Correlations in ion channel expression emerge from homeostatic tuning rules
Timothy O'Leary, Alex H. Williams, Jonathan S. Caplan, and Eve Marder
A deep puzzle in neuroscience is how neurons maintain their electrical properties despite continuous ion channel turnover and activity perturbations. Previous work proposed that activity-dependent homeostatic rules ensure robust development of excitability by regulating channel density, although it is not understood how these rules shape the distribution of ion channel types nor how finely tuned these rules must be. We show (pp. E2645–E2654) that generic homeostatic regulation rules impose correlations in the steady-state distribution of ion channels, as has been recently observed experimentally. Specific correlations depend on relative expression rates, and the regulation rules themselves are far more robust than previously thought.

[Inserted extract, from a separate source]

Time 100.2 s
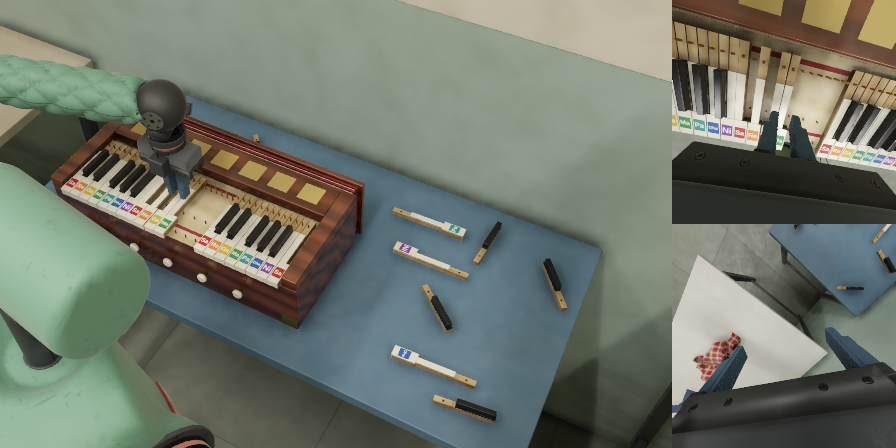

Comparative transcriptomics reveals patterns of selection in domesticated and wild tomato
Daniel Koenig, José M. Jiménez-Gómez, Seisuke Kimura, Daniel Fulop, Daniel H. Chitwood, Lauren R. Headland, Ravi Kumar, Michael F. Covington, Upendra Kumar Devisetty, An V. Tat, Takayuki Tohge, Anthony Bolger, Korbinian Schneeberger, Stephan Ossowski, Christa Lanz, Guangyan Xiong, Mallorie Taylor-Teeples, Siobhan M. Brady, Markus Pauly, Detlef Weigel, Björn Usadel, Alisdair R. Fernie, Jie Peng, Neelima R. Sinha, and Julin N. Maloof
One of the most important technological advances by humans is the domestication of plant species for the production of food. We have used high-throughput sequencing to identify changes in DNA sequence and gene expression that differentiate cultivated tomato and its wild relatives. We also identify hundreds of candidate genes that have evolved new protein sequences or have changed expression levels in response to natural selection in wild tomato relatives. Taken together, our analyses (pp. E2655–E2662) provide a snapshot of genome evolution under artificial and natural conditions.